I drove CPU usage to approximately 95% when I started to donate all of my excess compute capacity. Shortly after operating at full throttle, an alert popped up in VMware vRealize Operations Manager 8.0 console. This alert provided proactive performance improvement recommendation – and an idea for this blog post.

I learned that the most energy efficient setting for my home lab servers was to turn off all of the processor energy savings features. This lesson was counter intuitive. Once my home lab was operating at full utilization the servers wasted processing power and energy by attempting to turn on power saving features. The default server configuration assumed that the current task was a momentary spike in demand. Once the sprint was over, the processor would start shutting down excess capacity. Due to the high utilization, another spike in demand quickly arrived and the processor would switch to maximum capacity. Now the processor would need to ramp up. This incorrect assumption led to a reduction in processing capacity and slowed the scientific research workload. The energy consumption didn’t decrease but the amount of work completed was reduced.

Who Should Sleep?

Sleep states and hibernation for bears and computers are necessary to save energy stores when nothing is happening. Both species go through a “waking-up” state which takes time and energy. Our Pacific Northwest bears benefit from powering off unnecessary functions in the winter but a server processor at full capacity does not. This only slows down the workload while wasting energy which isn’t a sustainable solution.
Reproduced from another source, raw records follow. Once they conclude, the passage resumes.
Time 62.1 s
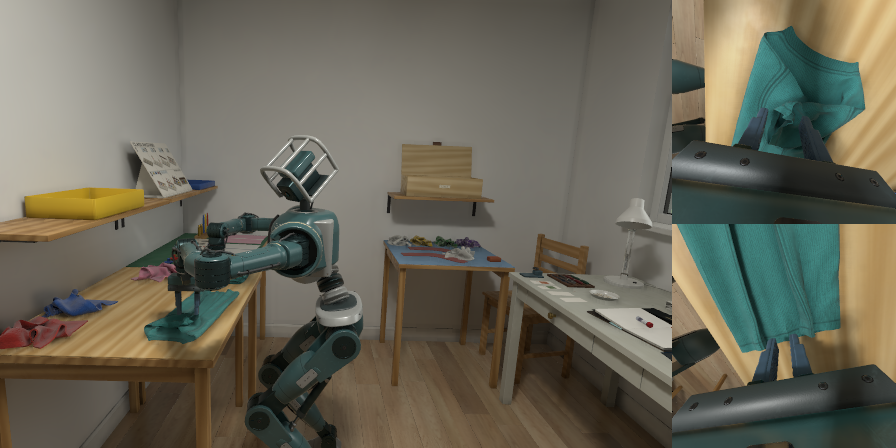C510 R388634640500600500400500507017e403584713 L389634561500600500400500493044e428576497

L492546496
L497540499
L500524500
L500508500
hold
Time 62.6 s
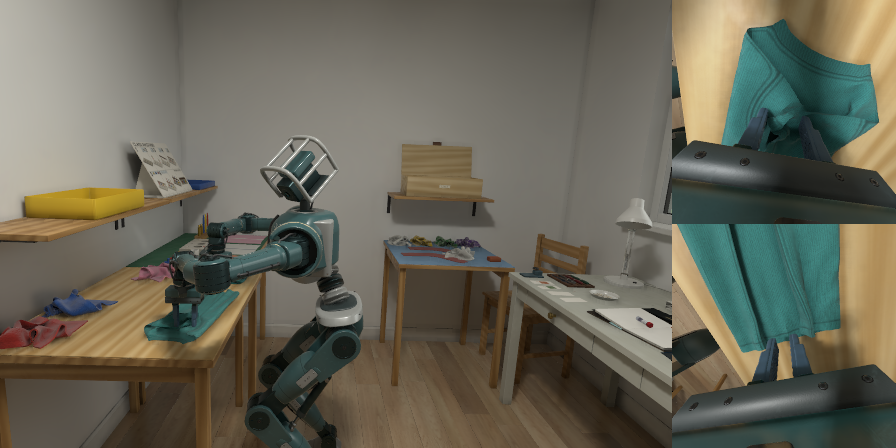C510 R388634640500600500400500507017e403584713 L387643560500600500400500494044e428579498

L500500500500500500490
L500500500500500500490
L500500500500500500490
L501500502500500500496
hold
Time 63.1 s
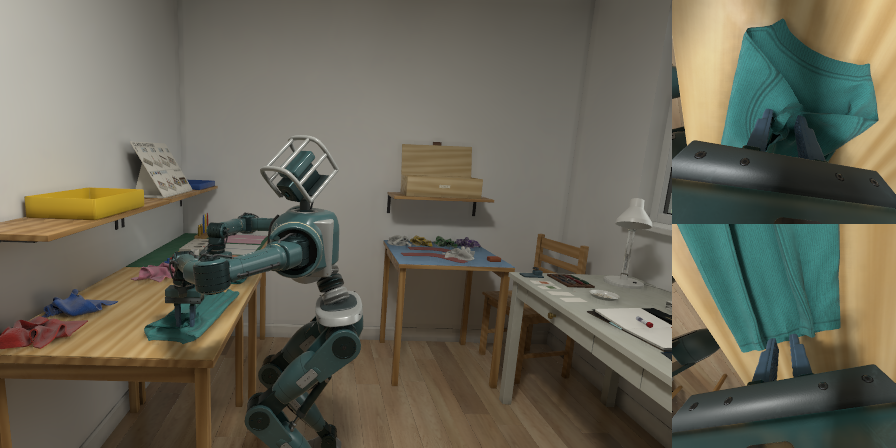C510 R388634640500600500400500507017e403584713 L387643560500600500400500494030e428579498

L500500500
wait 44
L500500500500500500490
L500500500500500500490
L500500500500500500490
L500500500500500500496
Turning Off Power Saving Features

The 3 SuperMicro SuperServer E300-8D’s in my home lab have rudimentary power management features. The p-state and c-state features allow processors to shutdown excess capacity. This feature is similar to an energy efficient pickup truck engine which turns off pistons that aren’t needed at highway cruising speed. Following are the default AMI BIOS p-state and c-state settings for these servers. I have disabled both settings that are highlighted.

Sustainable Configuration

The alerts stopped once I configured the servers for compute intensive workloads running non-stop. Enterprise servers are complex and default settings reduce the time and understanding required to stand-up infrastructure. VMware vRealize Operations Manager highlighted this mis-configuration which I wouldn’t have found otherwise. This is one example of many where this tool has pointed out hidden problems and taught me something new. I never expected that turning off all power management features is the most sustainable option.